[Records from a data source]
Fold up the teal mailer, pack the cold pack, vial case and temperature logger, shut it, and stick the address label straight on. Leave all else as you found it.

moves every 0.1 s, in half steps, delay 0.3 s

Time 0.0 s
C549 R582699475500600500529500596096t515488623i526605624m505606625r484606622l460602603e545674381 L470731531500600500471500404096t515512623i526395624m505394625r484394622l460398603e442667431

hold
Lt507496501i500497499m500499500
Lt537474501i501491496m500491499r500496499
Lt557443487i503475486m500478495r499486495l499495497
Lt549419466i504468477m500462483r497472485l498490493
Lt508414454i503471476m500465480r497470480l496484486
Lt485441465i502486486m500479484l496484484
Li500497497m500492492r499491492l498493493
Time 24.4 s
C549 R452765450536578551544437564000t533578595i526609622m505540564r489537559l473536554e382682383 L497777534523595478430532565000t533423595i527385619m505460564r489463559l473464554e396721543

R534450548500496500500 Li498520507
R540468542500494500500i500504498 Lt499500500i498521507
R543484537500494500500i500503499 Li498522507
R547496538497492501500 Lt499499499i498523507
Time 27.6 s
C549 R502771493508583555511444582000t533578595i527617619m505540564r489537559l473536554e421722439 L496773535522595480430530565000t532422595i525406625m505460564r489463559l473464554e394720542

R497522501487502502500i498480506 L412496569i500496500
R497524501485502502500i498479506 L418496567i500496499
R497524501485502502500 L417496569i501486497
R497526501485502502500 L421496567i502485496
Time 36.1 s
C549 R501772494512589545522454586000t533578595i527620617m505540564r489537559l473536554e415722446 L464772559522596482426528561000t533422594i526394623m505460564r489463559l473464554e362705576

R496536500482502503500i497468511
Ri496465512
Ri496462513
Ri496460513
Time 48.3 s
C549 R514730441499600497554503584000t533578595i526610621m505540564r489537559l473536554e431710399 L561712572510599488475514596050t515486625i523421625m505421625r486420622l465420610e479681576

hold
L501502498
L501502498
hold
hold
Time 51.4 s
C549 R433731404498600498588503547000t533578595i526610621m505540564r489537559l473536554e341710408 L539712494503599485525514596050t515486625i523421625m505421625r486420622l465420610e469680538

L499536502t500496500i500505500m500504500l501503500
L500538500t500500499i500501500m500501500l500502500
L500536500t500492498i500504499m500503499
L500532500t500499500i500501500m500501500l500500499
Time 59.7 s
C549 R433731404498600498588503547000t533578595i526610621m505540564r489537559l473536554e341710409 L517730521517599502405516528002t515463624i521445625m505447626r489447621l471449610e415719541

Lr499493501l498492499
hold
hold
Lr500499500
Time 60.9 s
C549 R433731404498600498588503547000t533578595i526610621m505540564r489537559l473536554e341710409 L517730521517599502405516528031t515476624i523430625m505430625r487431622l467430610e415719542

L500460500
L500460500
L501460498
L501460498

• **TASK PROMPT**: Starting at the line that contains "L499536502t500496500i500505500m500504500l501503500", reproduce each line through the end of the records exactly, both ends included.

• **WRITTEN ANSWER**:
L499536502t500496500i500505500m500504500l501503500
L500538500t500500499i500501500m500501500l500502500
L500536500t500492498i500504499m500503499
L500532500t500499500i500501500m500501500l500500499
Time 59.7 s
C549 R433731404498600498588503547000t533578595i526610621m505540564r489537559l473536554e341710409 L517730521517599502405516528002t515463624i521445625m505447626r489447621l471449610e415719541

Lr499493501l498492499
hold
hold
Lr500499500
Time 60.9 s
C549 R433731404498600498588503547000t533578595i526610621m505540564r489537559l473536554e341710409 L517730521517599502405516528031t515476624i523430625m505430625r487431622l467430610e415719542

L500460500
L500460500
L501460498
L501460498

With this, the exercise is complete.